12.26.09

Crossword Word Frequency

Posted in math, programming at 10:45 am by danvk

In a previous post, I discussed downloading several years’ worth of New York Times Crosswords and categorizing them by day of week. Now, some analysis!

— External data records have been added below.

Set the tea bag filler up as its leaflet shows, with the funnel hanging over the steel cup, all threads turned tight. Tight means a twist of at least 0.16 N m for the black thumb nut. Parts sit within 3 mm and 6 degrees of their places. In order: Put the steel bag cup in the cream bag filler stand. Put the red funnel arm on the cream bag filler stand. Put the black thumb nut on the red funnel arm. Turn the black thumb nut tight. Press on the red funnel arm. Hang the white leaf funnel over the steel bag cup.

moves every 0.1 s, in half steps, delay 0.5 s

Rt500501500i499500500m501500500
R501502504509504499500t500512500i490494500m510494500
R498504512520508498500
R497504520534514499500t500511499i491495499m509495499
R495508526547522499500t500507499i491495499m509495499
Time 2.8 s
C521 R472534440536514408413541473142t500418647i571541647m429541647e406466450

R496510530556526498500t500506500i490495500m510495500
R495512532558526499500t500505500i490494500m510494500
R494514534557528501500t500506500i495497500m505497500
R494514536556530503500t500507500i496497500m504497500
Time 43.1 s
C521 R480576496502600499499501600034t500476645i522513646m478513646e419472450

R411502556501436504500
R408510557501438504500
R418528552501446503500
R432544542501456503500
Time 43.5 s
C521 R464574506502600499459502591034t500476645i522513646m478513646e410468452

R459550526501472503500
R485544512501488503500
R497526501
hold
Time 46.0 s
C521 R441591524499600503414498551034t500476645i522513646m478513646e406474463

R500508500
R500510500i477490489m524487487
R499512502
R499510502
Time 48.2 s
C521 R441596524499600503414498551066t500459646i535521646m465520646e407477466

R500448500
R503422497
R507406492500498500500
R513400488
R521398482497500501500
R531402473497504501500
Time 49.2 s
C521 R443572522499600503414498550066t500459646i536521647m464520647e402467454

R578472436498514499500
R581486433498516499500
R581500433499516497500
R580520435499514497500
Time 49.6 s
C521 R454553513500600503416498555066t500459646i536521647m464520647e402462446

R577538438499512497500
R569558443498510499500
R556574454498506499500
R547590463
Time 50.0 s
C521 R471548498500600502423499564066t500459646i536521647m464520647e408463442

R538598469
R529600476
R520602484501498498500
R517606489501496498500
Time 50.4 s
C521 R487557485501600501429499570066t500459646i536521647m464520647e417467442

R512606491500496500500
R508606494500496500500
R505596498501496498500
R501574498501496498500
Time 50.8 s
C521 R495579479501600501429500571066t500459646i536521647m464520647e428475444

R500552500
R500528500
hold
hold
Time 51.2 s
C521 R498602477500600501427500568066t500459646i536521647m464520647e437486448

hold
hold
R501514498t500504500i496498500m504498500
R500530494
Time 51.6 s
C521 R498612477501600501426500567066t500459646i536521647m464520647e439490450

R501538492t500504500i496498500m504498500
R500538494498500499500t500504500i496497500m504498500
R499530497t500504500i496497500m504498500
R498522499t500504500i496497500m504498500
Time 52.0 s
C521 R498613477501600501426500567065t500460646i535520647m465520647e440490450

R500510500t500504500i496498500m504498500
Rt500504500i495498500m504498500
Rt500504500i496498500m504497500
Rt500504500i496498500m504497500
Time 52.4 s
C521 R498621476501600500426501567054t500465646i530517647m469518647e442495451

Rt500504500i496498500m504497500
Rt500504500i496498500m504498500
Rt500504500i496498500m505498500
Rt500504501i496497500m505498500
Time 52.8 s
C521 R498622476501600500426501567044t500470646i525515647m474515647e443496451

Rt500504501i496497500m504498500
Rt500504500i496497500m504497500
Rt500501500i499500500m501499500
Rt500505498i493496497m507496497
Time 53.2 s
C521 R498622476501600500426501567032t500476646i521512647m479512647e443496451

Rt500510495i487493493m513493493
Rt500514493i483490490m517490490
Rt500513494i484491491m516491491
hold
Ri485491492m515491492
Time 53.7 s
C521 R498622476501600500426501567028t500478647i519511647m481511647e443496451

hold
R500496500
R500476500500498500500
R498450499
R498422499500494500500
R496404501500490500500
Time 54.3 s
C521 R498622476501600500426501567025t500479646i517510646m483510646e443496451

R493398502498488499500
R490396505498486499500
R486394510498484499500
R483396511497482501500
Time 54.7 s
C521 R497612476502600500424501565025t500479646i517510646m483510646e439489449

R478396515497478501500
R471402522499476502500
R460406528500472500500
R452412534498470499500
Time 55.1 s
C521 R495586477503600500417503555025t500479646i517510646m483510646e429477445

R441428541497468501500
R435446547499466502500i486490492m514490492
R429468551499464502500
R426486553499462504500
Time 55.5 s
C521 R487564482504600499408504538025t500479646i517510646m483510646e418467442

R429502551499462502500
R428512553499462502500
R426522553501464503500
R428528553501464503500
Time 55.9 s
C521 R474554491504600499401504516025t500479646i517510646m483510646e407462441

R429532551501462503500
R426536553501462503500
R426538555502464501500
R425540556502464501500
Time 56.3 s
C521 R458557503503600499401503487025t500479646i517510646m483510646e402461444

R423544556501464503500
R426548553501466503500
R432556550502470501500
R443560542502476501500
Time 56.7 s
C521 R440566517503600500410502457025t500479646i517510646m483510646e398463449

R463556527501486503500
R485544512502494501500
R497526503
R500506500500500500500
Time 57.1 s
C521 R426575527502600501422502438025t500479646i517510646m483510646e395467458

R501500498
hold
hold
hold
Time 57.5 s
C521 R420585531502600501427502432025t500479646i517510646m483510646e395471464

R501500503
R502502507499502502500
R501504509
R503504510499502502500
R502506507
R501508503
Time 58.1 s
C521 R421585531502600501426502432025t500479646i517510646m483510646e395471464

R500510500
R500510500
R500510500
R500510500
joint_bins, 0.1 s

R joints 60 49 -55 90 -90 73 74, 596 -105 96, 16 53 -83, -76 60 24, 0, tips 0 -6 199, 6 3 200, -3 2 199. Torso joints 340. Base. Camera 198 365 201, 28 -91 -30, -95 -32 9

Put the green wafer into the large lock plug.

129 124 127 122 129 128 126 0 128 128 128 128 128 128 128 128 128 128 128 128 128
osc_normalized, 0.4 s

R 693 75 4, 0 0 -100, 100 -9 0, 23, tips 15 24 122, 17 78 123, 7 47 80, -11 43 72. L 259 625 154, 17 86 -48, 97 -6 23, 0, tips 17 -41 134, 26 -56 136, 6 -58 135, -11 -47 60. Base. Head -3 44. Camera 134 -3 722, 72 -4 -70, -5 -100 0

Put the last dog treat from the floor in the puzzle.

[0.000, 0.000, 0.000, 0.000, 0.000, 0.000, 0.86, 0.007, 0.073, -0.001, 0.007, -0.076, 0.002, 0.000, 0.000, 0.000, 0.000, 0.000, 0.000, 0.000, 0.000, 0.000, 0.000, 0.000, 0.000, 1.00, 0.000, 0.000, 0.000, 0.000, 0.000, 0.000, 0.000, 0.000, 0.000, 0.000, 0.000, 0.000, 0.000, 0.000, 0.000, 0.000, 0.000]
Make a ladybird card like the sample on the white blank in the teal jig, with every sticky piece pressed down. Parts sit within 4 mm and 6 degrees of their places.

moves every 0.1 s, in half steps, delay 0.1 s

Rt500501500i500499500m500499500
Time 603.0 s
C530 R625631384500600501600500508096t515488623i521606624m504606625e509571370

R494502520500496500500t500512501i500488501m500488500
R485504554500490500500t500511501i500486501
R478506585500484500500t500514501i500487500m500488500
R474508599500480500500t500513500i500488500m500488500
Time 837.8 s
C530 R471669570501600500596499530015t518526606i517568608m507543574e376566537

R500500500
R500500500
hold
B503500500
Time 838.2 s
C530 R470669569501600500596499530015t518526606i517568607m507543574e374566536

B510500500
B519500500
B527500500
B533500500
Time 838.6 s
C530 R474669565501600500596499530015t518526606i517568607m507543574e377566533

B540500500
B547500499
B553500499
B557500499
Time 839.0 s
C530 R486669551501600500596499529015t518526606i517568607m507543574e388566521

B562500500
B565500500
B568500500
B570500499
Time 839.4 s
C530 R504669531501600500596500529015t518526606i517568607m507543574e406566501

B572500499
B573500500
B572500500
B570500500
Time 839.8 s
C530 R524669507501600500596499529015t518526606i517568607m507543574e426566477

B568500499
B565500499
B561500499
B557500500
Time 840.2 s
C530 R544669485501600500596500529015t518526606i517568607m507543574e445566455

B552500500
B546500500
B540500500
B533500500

Here were the most common words over the last 12 years, along with the percentage of puzzles in which they occurred:

Percentage Word Length
6.218% ERA 3
5.703% AREA 4
5.413% ERE 3
5.055% ELI 3
4.854% ONE 3
4.585% ALE 3
4.496% ORE 3
4.361% ERIE 4
4.339% ALOE 4
4.317% ETA 3
4.317% ALI 3
4.227% OLE 3
4.205% ARE 3
4.138% ESS 3
4.138% EDEN 4
4.138% ATE 3
4.048% IRE 3
4.048% ARIA 4
4.004% ANTE 4
3.936% ESE 3
3.936% ENE 3
3.914% ADO 3
3.869% ELSE 4
3.825% NEE 3
3.758% ACE 3

(you can click column headings to sort.)

So “ERA” appears, on average, in about 23 puzzles per year. How about if we break this down by day of week? Follow me past the fold…


Monday:

Percentage Word Length
9.404% ALOE 4
8.777% AREA 4
7.837% ERIE 4
6.426% ONE 3
6.426% IDEA 4
6.426% ARIA 4
6.270% ONCE 4
6.270% EDEN 4
6.113% ERA 3
6.113% ELSE 4
6.113% ASEA 4
5.799% ERE 3
5.643% ORE 3
5.643% ETAL 4
5.643% ARE 3
5.643% ANTE 4
5.486% OREO 4
5.486% ALEE 4
5.329% TREE 4
5.329% ESS 3
5.329% ELI 3
5.329% ACRE 4
5.172% TSAR 4
5.172% ANTI 4
5.016% ORAL 4

The four letter words are more common now. Also look how much higher the percentages are. There’s less variety in the fill of Monday puzzles. “ALOE” and “ARIA” are classic crossword words, not to mention “OREO”.

Saturday:

Percentage Word Length
3.286% ERA 3
2.973% ONE 3
2.973% ETE 3
2.817% TEN 3
2.817% EVE 3
2.817% ETA 3
2.660% IRE 3
2.660% ERR 3
2.660% ERE 3
2.504% OTIS 4
2.504% OLE 3
2.504% ENE 3
2.504% ELL 3
2.504% ELI 3
2.504% ARE 3
2.504% ARA 3
2.504% ALA 3
2.504% ACE 3
2.347% RTE 3
2.347% ICE 3
2.347% ATE 3
2.347% ALE 3
2.191% TSE 3
2.191% TERSE 5
2.191% SRI 3

Lots of three letter words and much lower percentages. “OTIS” is surprising to me, but I don’t do many Saturday puzzles, so who am I to say?

It would be really interesting to combine this with some document frequency numbers for the English language. This would find words which are much more common in crosswords than they are in general, i.e. crosswordese.

I’d include everything necessary to reproduce this here, but the puzzles are not free. See this directory for the program I used to tabulate the statistics and complete word counts, both overall and for each day of the week. The first puzzle in my collection was 2006-10-23 and the last was 2009-01-19.

2 Comments

  1. Mom said,

    December 26, 2009 at 11:24 am

    I enjoyed reading this Dan. Hope Rex Parker gets ahold of it!

  2. Pam D'Angelo (Ben's mom) said,

    January 7, 2010 at 1:41 pm

    What fun to see the numbers behind what I do every day. Thanks for an enjoyable, enlightening post.